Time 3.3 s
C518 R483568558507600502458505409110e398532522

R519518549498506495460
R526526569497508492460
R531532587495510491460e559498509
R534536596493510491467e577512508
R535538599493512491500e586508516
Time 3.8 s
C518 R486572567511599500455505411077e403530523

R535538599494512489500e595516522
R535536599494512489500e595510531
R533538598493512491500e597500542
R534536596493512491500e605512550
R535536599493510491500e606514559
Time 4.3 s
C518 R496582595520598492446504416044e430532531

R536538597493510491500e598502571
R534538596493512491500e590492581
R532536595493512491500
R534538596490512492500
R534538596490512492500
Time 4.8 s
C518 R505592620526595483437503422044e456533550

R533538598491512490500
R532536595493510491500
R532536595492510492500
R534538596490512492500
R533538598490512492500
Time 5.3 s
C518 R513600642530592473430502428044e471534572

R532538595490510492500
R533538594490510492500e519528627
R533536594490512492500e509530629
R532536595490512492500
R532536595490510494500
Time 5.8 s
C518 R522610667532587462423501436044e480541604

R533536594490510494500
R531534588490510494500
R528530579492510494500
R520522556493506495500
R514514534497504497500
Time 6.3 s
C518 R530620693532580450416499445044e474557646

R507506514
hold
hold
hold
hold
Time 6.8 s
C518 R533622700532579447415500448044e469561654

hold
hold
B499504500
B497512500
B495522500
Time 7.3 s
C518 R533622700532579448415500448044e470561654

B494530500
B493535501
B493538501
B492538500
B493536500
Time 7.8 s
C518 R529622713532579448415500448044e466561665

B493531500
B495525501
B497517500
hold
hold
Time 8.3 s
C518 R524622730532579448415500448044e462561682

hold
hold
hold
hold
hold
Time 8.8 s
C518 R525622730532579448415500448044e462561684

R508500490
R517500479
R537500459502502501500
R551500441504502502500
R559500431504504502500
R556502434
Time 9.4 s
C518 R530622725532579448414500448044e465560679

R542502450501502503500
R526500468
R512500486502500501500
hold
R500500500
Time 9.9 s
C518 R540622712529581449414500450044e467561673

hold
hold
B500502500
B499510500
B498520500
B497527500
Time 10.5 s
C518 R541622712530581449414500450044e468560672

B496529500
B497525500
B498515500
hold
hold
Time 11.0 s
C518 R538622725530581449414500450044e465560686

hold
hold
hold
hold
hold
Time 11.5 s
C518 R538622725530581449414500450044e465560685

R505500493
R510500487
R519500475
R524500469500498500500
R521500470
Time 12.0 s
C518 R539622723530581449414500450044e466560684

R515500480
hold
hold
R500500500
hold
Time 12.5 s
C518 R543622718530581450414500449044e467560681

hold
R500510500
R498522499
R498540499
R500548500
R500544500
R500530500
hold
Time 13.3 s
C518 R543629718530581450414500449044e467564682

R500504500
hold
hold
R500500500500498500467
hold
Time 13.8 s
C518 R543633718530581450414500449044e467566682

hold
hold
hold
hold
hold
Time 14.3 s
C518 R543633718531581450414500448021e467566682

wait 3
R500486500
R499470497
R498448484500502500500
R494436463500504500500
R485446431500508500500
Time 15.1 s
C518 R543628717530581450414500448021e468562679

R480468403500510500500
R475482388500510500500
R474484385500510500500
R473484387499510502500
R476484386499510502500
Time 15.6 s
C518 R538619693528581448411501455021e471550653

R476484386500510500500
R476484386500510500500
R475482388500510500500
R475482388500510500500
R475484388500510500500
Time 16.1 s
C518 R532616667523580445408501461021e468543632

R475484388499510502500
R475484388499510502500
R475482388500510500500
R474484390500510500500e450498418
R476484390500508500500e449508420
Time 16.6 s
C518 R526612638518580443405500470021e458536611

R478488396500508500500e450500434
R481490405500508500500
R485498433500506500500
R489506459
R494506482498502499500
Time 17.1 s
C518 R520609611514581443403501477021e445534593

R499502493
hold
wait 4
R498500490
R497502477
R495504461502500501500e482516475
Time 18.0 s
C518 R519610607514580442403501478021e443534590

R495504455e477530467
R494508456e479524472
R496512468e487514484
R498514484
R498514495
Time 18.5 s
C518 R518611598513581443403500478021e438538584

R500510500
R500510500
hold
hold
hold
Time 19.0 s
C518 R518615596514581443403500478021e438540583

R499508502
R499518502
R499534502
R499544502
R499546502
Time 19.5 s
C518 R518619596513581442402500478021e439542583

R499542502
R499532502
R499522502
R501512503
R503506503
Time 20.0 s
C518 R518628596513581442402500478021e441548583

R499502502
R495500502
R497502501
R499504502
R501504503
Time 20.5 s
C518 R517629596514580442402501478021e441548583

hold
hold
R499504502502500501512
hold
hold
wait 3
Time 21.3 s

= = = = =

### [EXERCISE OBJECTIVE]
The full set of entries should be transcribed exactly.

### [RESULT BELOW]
Time 3.3 s
C518 R483568558507600502458505409110e398532522

R519518549498506495460
R526526569497508492460
R531532587495510491460e559498509
R534536596493510491467e577512508
R535538599493512491500e586508516
Time 3.8 s
C518 R486572567511599500455505411077e403530523

R535538599494512489500e595516522
R535536599494512489500e595510531
R533538598493512491500e597500542
R534536596493512491500e605512550
R535536599493510491500e606514559
Time 4.3 s
C518 R496582595520598492446504416044e430532531

R536538597493510491500e598502571
R534538596493512491500e590492581
R532536595493512491500
R534538596490512492500
R534538596490512492500
Time 4.8 s
C518 R505592620526595483437503422044e456533550

R533538598491512490500
R532536595493510491500
R532536595492510492500
R534538596490512492500
R533538598490512492500
Time 5.3 s
C518 R513600642530592473430502428044e471534572

R532538595490510492500
R533538594490510492500e519528627
R533536594490512492500e509530629
R532536595490512492500
R532536595490510494500
Time 5.8 s
C518 R522610667532587462423501436044e480541604

R533536594490510494500
R531534588490510494500
R528530579492510494500
R520522556493506495500
R514514534497504497500
Time 6.3 s
C518 R530620693532580450416499445044e474557646

R507506514
hold
hold
hold
hold
Time 6.8 s
C518 R533622700532579447415500448044e469561654

hold
hold
B499504500
B497512500
B495522500
Time 7.3 s
C518 R533622700532579448415500448044e470561654

B494530500
B493535501
B493538501
B492538500
B493536500
Time 7.8 s
C518 R529622713532579448415500448044e466561665

B493531500
B495525501
B497517500
hold
hold
Time 8.3 s
C518 R524622730532579448415500448044e462561682

hold
hold
hold
hold
hold
Time 8.8 s
C518 R525622730532579448415500448044e462561684

R508500490
R517500479
R537500459502502501500
R551500441504502502500
R559500431504504502500
R556502434
Time 9.4 s
C518 R530622725532579448414500448044e465560679

R542502450501502503500
R526500468
R512500486502500501500
hold
R500500500
Time 9.9 s
C518 R540622712529581449414500450044e467561673

hold
hold
B500502500
B499510500
B498520500
B497527500
Time 10.5 s
C518 R541622712530581449414500450044e468560672

B496529500
B497525500
B498515500
hold
hold
Time 11.0 s
C518 R538622725530581449414500450044e465560686

hold
hold
hold
hold
hold
Time 11.5 s
C518 R538622725530581449414500450044e465560685

R505500493
R510500487
R519500475
R524500469500498500500
R521500470
Time 12.0 s
C518 R539622723530581449414500450044e466560684

R515500480
hold
hold
R500500500
hold
Time 12.5 s
C518 R543622718530581450414500449044e467560681

hold
R500510500
R498522499
R498540499
R500548500
R500544500
R500530500
hold
Time 13.3 s
C518 R543629718530581450414500449044e467564682

R500504500
hold
hold
R500500500500498500467
hold
Time 13.8 s
C518 R543633718530581450414500449044e467566682

hold
hold
hold
hold
hold
Time 14.3 s
C518 R543633718531581450414500448021e467566682

wait 3
R500486500
R499470497
R498448484500502500500
R494436463500504500500
R485446431500508500500
Time 15.1 s
C518 R543628717530581450414500448021e468562679

R480468403500510500500
R475482388500510500500
R474484385500510500500
R473484387499510502500
R476484386499510502500
Time 15.6 s
C518 R538619693528581448411501455021e471550653

R476484386500510500500
R476484386500510500500
R475482388500510500500
R475482388500510500500
R475484388500510500500
Time 16.1 s
C518 R532616667523580445408501461021e468543632

R475484388499510502500
R475484388499510502500
R475482388500510500500
R474484390500510500500e450498418
R476484390500508500500e449508420
Time 16.6 s
C518 R526612638518580443405500470021e458536611

R478488396500508500500e450500434
R481490405500508500500
R485498433500506500500
R489506459
R494506482498502499500
Time 17.1 s
C518 R520609611514581443403501477021e445534593

R499502493
hold
wait 4
R498500490
R497502477
R495504461502500501500e482516475
Time 18.0 s
C518 R519610607514580442403501478021e443534590

R495504455e477530467
R494508456e479524472
R496512468e487514484
R498514484
R498514495
Time 18.5 s
C518 R518611598513581443403500478021e438538584

R500510500
R500510500
hold
hold
hold
Time 19.0 s
C518 R518615596514581443403500478021e438540583

R499508502
R499518502
R499534502
R499544502
R499546502
Time 19.5 s
C518 R518619596513581442402500478021e439542583

R499542502
R499532502
R499522502
R501512503
R503506503
Time 20.0 s
C518 R518628596513581442402500478021e441548583

R499502502
R495500502
R497502501
R499504502
R501504503
Time 20.5 s
C518 R517629596514580442402501478021e441548583

hold
hold
R499504502502500501512
hold
hold
wait 3
Time 21.3 s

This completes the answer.